II y a des gens qui se considèrent comme des gens instruits, mais qui se permettent d’émettre des jugements sommaires comme celui selon lequel “la révolution d'Octobre a été un échec”. Qu’en est-il de la Révolution française ? Elle s’est terminée par la restauration, bien qu’épisodique, des Bourbons. Et la guerre civile aux Etats-Unis ? Elle a conduit au règne des Soixante Familles. Et toute l’histoire humaine en général ? Jusqu’à présent, elle a conduit à la seconde guerre impérialiste, qui menace notre civilisation entière. Il est dans ces conditions impossible de ne pas dire que toute l’histoire n’a été que faute et échec. Finalement, qu’en est-il des êtres humains eux-mêmes — pas un petit facteur dans l’histoire ? Ne faut-il pas dire que ce produit d’une évolution biologique prolongée est un échec ? Bien entendu, il n’est interdit à personne de faire semblables observations générales. Mais elles découlent de l’expérience individuelle de petits boutiquiers, ou de la théosophie, et ne s’appliquent pas au processus historique dans son ensemble ou à toutes ses étapes, ses chapitres principaux ou ses épisodes.

Notes

[1] Le titre est de la rédaction des Cahiers du Mouvement Ouvrier.

[2] L’article du 25 février 1929 avait été publié dans The New Republic du 22 mai 1929 sous le titre « Which way, Russia ? »

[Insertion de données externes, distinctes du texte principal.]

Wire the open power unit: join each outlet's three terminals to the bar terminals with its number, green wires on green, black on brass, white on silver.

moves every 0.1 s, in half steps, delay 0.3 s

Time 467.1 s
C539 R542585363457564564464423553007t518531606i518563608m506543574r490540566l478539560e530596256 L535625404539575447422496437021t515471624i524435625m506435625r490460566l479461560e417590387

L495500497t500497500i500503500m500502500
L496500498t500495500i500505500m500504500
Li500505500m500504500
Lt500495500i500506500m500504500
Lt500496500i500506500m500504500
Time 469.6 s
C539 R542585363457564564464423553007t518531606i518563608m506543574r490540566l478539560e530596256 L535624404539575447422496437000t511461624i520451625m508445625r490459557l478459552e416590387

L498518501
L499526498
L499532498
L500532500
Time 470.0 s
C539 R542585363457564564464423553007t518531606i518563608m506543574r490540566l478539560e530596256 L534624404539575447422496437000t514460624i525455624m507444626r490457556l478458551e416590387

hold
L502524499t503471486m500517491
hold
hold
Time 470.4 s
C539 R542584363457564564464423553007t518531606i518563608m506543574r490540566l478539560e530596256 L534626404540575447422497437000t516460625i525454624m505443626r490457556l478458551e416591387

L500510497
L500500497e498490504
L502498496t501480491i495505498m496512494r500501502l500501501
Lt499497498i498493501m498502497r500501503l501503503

[3] Philipp Scheidemann (1865-1939), social-démocrate « majoritaire », social-chauvin pendant la guerre, avait été chef du gouvernement allemand après l’élection à la Présidence de la République de Friedrich Ebert (1871-1925), secrétaire du parti et patron de son appareil, qui avait dirigé la répression contre les révolutionnaires allemands, en alliance avec l'état-major, en 1918-1919.

[4] Les trois personnalités citées ici incarnent des courants politiques d’Espagne. Niceto Alcalâ Zamora y Torres (1877-1949), un grand propriétaire, monarchiste modéré, s’était rallié à la République et avait été élu président en 1931 ; il avait été déchu par les Cortes à majorité Frente popular en 1936. Il avait alors été remplacé par Manuel Azana y Dfaz (1880-1940), avocat, dirigeant républicain qui avait été le chef des gouvernements de « gauche » dans les débuts de la République. Francisco Largo Caballero (1869-1946), dirigeant du P.S.O.E. et de l’U.G.T., ancien modéré devenu le chef de file de la « gauche socialiste » et surnommé « le Lénine espagnol », avait dirigé le gouvernement de Front populaire pendant la guerre civile de septembre 1936 à juin 1937 et avait été écarté sous la pression de Moscou.